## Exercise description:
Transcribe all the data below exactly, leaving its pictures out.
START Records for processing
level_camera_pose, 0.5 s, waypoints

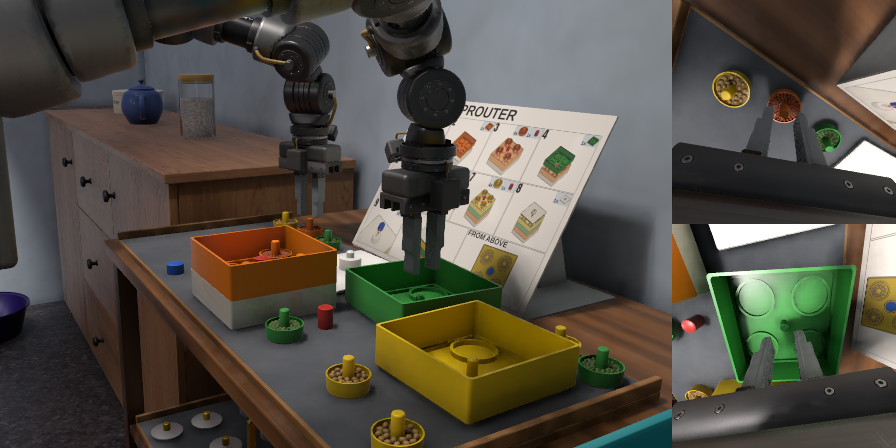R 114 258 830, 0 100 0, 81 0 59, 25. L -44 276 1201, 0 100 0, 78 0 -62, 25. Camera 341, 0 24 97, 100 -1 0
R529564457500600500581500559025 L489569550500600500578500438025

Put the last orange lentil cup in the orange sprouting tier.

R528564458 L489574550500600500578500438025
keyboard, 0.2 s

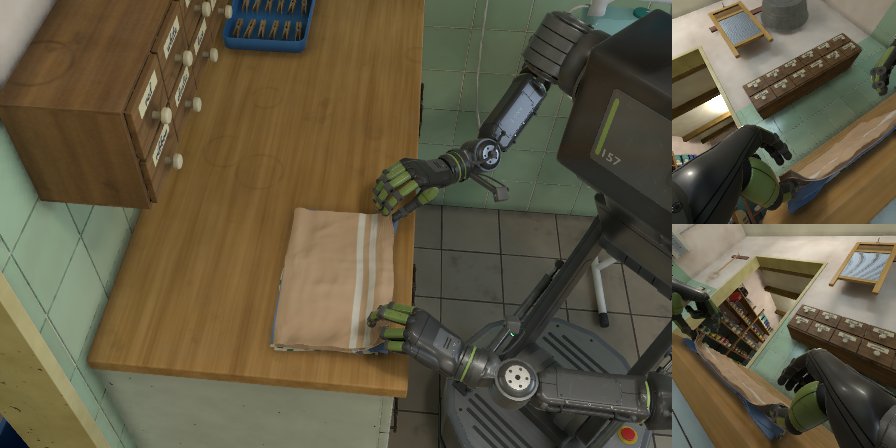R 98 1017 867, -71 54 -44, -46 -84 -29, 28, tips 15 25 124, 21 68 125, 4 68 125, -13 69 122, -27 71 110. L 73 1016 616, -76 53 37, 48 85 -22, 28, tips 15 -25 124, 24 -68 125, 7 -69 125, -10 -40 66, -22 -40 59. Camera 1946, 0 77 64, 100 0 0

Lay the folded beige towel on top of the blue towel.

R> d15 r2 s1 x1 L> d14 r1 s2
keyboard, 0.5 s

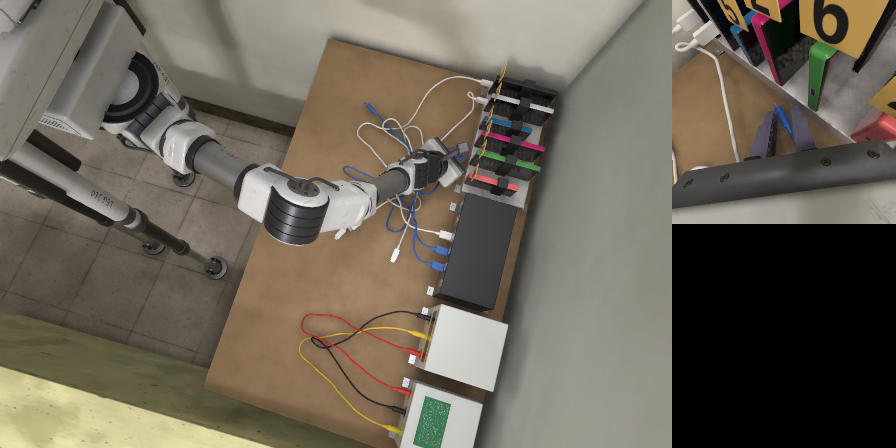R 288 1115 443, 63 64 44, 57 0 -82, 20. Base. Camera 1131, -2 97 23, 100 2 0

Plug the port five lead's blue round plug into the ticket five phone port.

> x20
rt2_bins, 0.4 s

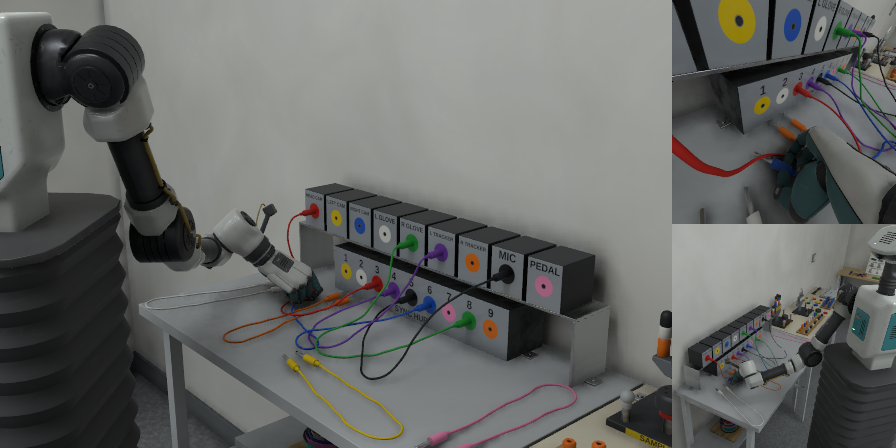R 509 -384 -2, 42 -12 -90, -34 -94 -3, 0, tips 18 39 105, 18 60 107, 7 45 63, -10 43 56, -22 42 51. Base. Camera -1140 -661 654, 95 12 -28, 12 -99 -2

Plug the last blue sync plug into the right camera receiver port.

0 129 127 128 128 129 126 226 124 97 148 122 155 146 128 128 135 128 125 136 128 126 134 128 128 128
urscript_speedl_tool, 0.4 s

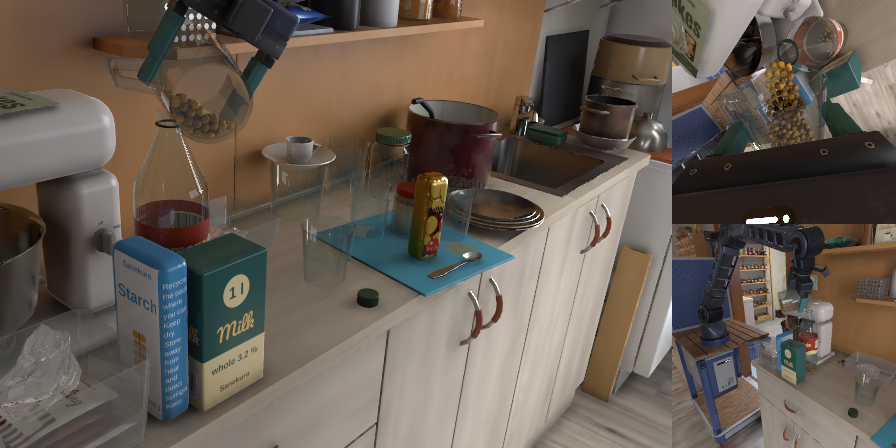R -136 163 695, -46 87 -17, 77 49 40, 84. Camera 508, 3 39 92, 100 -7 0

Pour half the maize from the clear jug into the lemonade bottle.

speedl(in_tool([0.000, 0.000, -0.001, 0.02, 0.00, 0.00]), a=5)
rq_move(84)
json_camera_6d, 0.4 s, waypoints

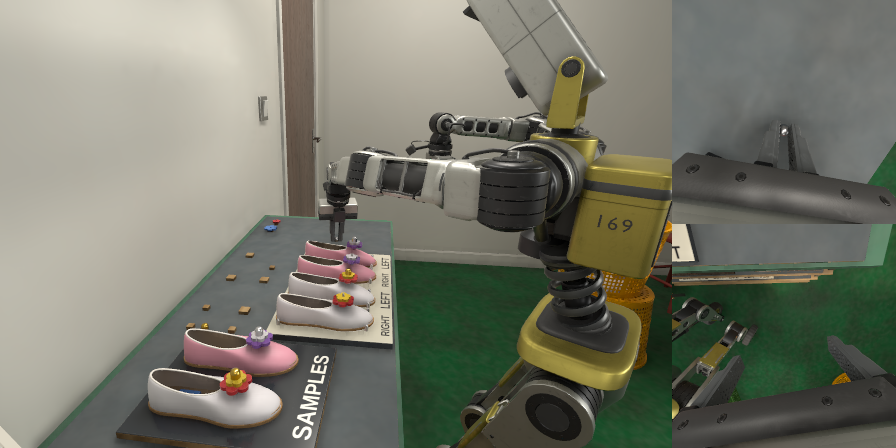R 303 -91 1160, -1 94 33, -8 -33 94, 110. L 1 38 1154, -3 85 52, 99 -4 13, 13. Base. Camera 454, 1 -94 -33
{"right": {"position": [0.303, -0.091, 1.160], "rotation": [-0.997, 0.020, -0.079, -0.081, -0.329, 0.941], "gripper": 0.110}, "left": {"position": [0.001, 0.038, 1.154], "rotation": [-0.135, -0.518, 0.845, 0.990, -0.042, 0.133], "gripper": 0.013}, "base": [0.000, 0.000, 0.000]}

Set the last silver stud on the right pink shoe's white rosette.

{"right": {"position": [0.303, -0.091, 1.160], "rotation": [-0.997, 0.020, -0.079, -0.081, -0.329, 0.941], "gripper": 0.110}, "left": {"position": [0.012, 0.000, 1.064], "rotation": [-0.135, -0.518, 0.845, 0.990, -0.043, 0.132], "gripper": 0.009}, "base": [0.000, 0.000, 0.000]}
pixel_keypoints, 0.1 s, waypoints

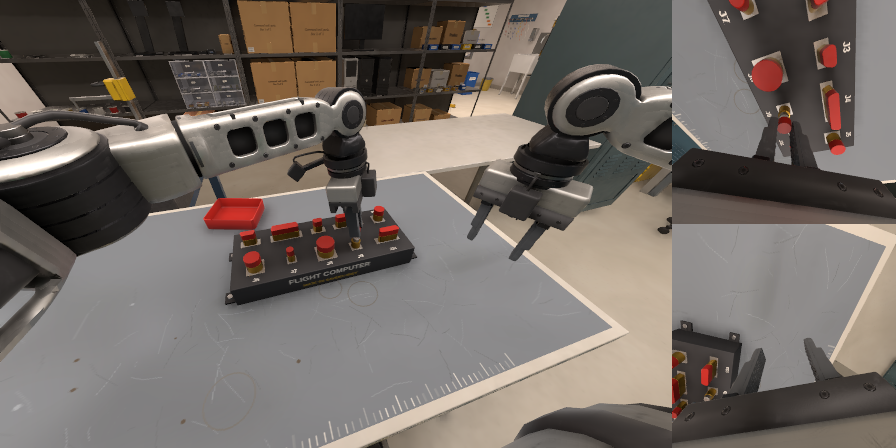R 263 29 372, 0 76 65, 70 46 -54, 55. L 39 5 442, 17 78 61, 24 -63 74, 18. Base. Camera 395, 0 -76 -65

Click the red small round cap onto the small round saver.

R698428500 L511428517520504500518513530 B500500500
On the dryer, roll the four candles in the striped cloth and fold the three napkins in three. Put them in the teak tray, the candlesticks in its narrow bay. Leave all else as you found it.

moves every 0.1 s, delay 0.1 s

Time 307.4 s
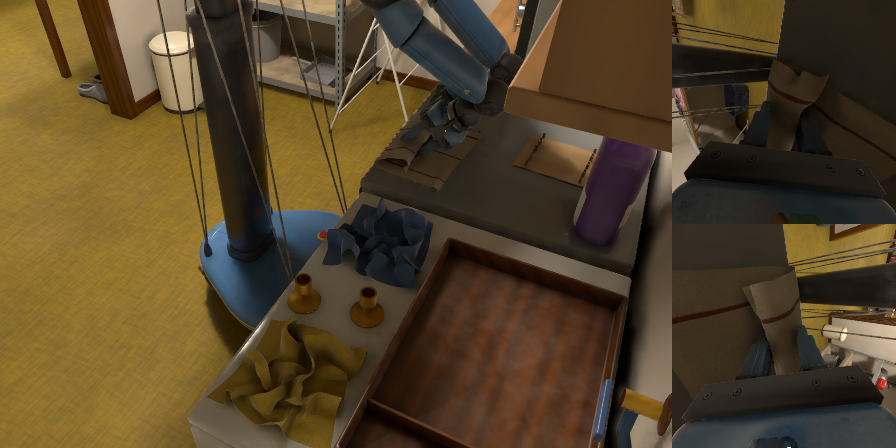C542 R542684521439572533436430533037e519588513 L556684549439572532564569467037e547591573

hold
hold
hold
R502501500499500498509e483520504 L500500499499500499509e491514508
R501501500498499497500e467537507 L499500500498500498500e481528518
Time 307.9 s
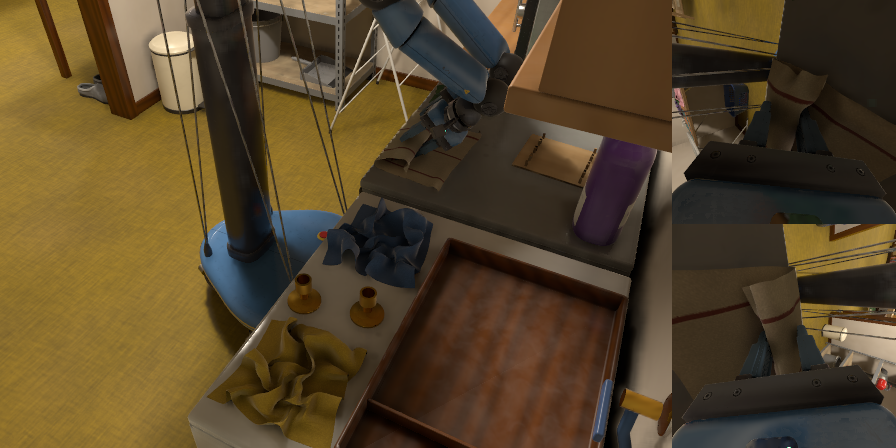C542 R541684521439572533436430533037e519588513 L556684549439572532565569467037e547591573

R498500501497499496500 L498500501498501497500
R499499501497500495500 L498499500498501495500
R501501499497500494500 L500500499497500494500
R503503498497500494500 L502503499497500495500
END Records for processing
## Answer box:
level_camera_pose, 0.5 s, waypoints

R 114 258 830, 0 100 0, 81 0 59, 25. L -44 276 1201, 0 100 0, 78 0 -62, 25. Camera 341, 0 24 97, 100 -1 0
R529564457500600500581500559025 L489569550500600500578500438025

Put the last orange lentil cup in the orange sprouting tier.

R528564458 L489574550500600500578500438025
keyboard, 0.2 s

R 98 1017 867, -71 54 -44, -46 -84 -29, 28, tips 15 25 124, 21 68 125, 4 68 125, -13 69 122, -27 71 110. L 73 1016 616, -76 53 37, 48 85 -22, 28, tips 15 -25 124, 24 -68 125, 7 -69 125, -10 -40 66, -22 -40 59. Camera 1946, 0 77 64, 100 0 0

Lay the folded beige towel on top of the blue towel.

R> d15 r2 s1 x1 L> d14 r1 s2
keyboard, 0.5 s

R 288 1115 443, 63 64 44, 57 0 -82, 20. Base. Camera 1131, -2 97 23, 100 2 0

Plug the port five lead's blue round plug into the ticket five phone port.

> x20
rt2_bins, 0.4 s

R 509 -384 -2, 42 -12 -90, -34 -94 -3, 0, tips 18 39 105, 18 60 107, 7 45 63, -10 43 56, -22 42 51. Base. Camera -1140 -661 654, 95 12 -28, 12 -99 -2

Plug the last blue sync plug into the right camera receiver port.

0 129 127 128 128 129 126 226 124 97 148 122 155 146 128 128 135 128 125 136 128 126 134 128 128 128
urscript_speedl_tool, 0.4 s

R -136 163 695, -46 87 -17, 77 49 40, 84. Camera 508, 3 39 92, 100 -7 0

Pour half the maize from the clear jug into the lemonade bottle.

speedl(in_tool([0.000, 0.000, -0.001, 0.02, 0.00, 0.00]), a=5)
rq_move(84)
json_camera_6d, 0.4 s, waypoints

R 303 -91 1160, -1 94 33, -8 -33 94, 110. L 1 38 1154, -3 85 52, 99 -4 13, 13. Base. Camera 454, 1 -94 -33
{"right": {"position": [0.303, -0.091, 1.160], "rotation": [-0.997, 0.020, -0.079, -0.081, -0.329, 0.941], "gripper": 0.110}, "left": {"position": [0.001, 0.038, 1.154], "rotation": [-0.135, -0.518, 0.845, 0.990, -0.042, 0.133], "gripper": 0.013}, "base": [0.000, 0.000, 0.000]}

Set the last silver stud on the right pink shoe's white rosette.

{"right": {"position": [0.303, -0.091, 1.160], "rotation": [-0.997, 0.020, -0.079, -0.081, -0.329, 0.941], "gripper": 0.110}, "left": {"position": [0.012, 0.000, 1.064], "rotation": [-0.135, -0.518, 0.845, 0.990, -0.043, 0.132], "gripper": 0.009}, "base": [0.000, 0.000, 0.000]}
pixel_keypoints, 0.1 s, waypoints

R 263 29 372, 0 76 65, 70 46 -54, 55. L 39 5 442, 17 78 61, 24 -63 74, 18. Base. Camera 395, 0 -76 -65

Click the red small round cap onto the small round saver.

R698428500 L511428517520504500518513530 B500500500
On the dryer, roll the four candles in the striped cloth and fold the three napkins in three. Put them in the teak tray, the candlesticks in its narrow bay. Leave all else as you found it.

moves every 0.1 s, delay 0.1 s

Time 307.4 s
C542 R542684521439572533436430533037e519588513 L556684549439572532564569467037e547591573

hold
hold
hold
R502501500499500498509e483520504 L500500499499500499509e491514508
R501501500498499497500e467537507 L499500500498500498500e481528518
Time 307.9 s
C542 R541684521439572533436430533037e519588513 L556684549439572532565569467037e547591573

R498500501497499496500 L498500501498501497500
R499499501497500495500 L498499500498501495500
R501501499497500494500 L500500499497500494500
R503503498497500494500 L502503499497500495500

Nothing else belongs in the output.